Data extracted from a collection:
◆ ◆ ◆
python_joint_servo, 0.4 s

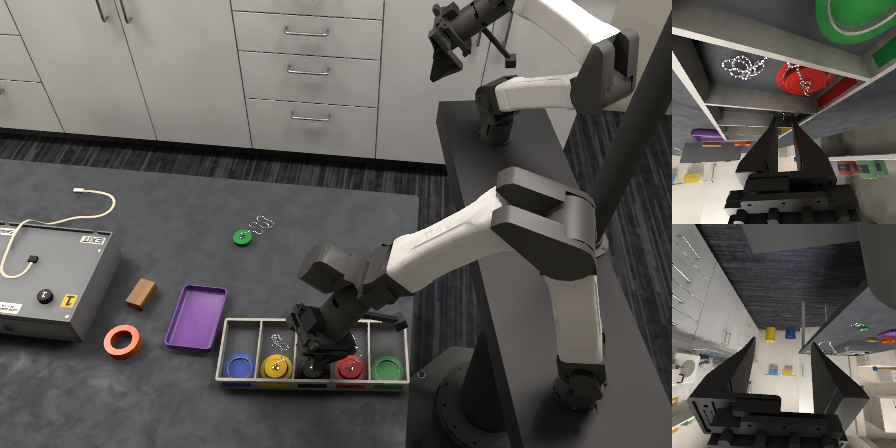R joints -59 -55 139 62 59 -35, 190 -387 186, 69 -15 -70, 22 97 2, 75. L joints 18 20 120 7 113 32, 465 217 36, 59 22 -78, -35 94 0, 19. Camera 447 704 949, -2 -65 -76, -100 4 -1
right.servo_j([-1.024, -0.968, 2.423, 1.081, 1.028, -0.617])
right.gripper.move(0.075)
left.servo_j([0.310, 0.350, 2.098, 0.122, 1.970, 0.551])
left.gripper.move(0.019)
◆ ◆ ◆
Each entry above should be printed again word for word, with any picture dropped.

python_joint_servo, 0.4 s

R joints -59 -55 139 62 59 -35, 190 -387 186, 69 -15 -70, 22 97 2, 75. L joints 18 20 120 7 113 32, 465 217 36, 59 22 -78, -35 94 0, 19. Camera 447 704 949, -2 -65 -76, -100 4 -1
right.servo_j([-1.024, -0.968, 2.423, 1.081, 1.028, -0.617])
right.gripper.move(0.075)
left.servo_j([0.310, 0.350, 2.098, 0.122, 1.970, 0.551])
left.gripper.move(0.019)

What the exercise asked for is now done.